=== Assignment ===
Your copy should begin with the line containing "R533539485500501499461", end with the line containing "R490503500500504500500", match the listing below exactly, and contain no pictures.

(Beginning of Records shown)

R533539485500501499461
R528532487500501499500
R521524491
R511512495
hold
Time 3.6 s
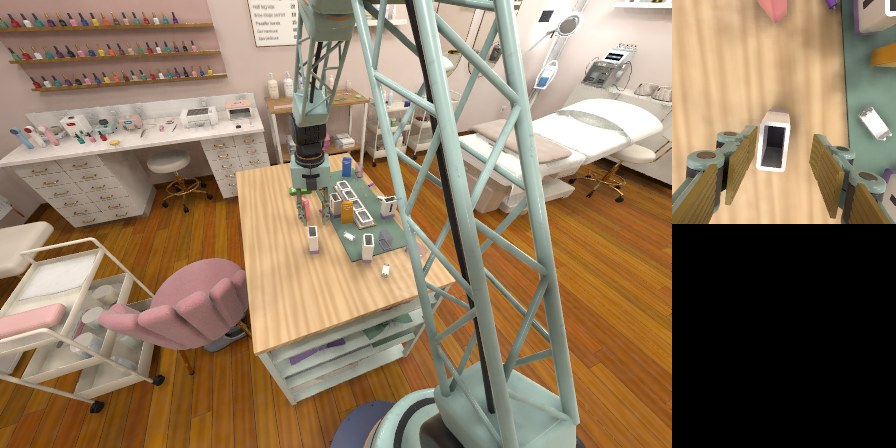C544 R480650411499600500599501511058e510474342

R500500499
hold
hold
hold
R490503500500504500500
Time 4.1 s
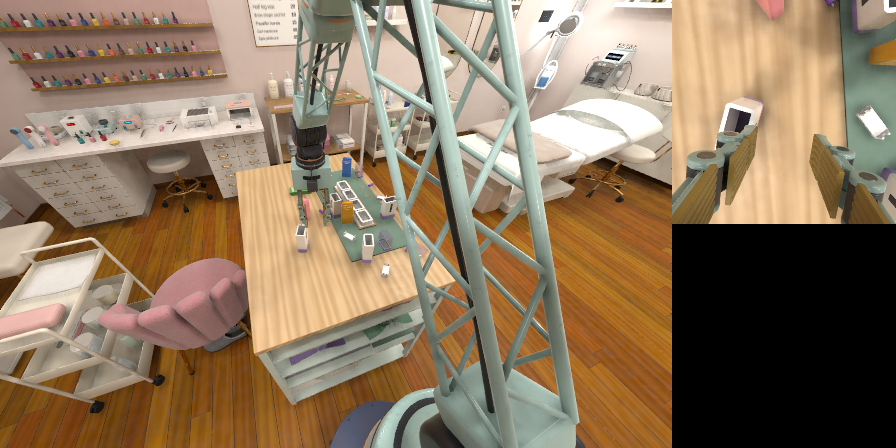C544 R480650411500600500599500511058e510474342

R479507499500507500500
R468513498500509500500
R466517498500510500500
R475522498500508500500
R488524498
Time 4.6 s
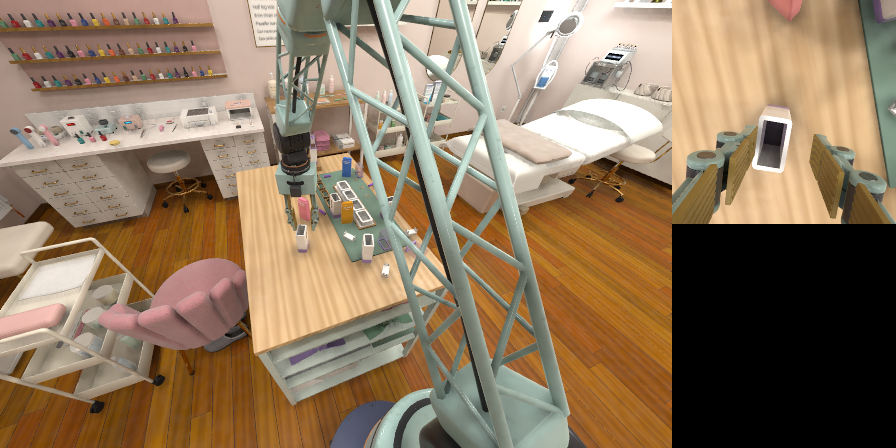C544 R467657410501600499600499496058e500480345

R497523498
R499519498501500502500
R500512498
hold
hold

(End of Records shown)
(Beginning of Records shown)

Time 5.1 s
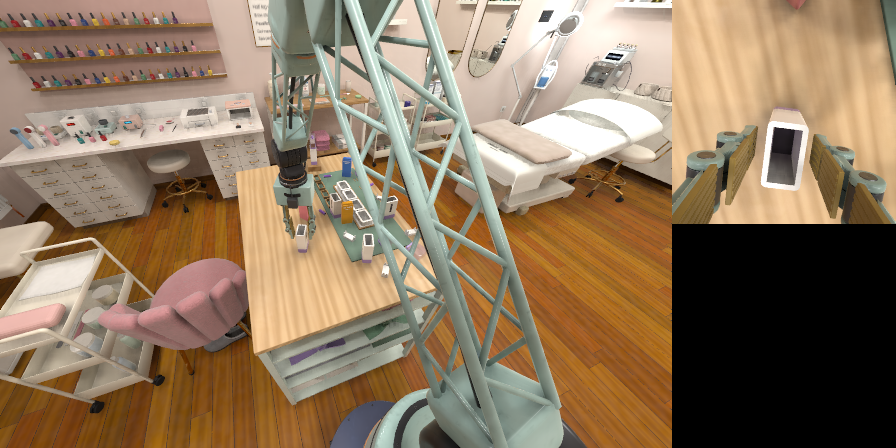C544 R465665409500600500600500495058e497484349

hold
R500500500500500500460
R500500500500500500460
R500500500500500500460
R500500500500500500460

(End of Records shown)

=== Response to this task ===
R533539485500501499461
R528532487500501499500
R521524491
R511512495
hold
Time 3.6 s
C544 R480650411499600500599501511058e510474342

R500500499
hold
hold
hold
R490503500500504500500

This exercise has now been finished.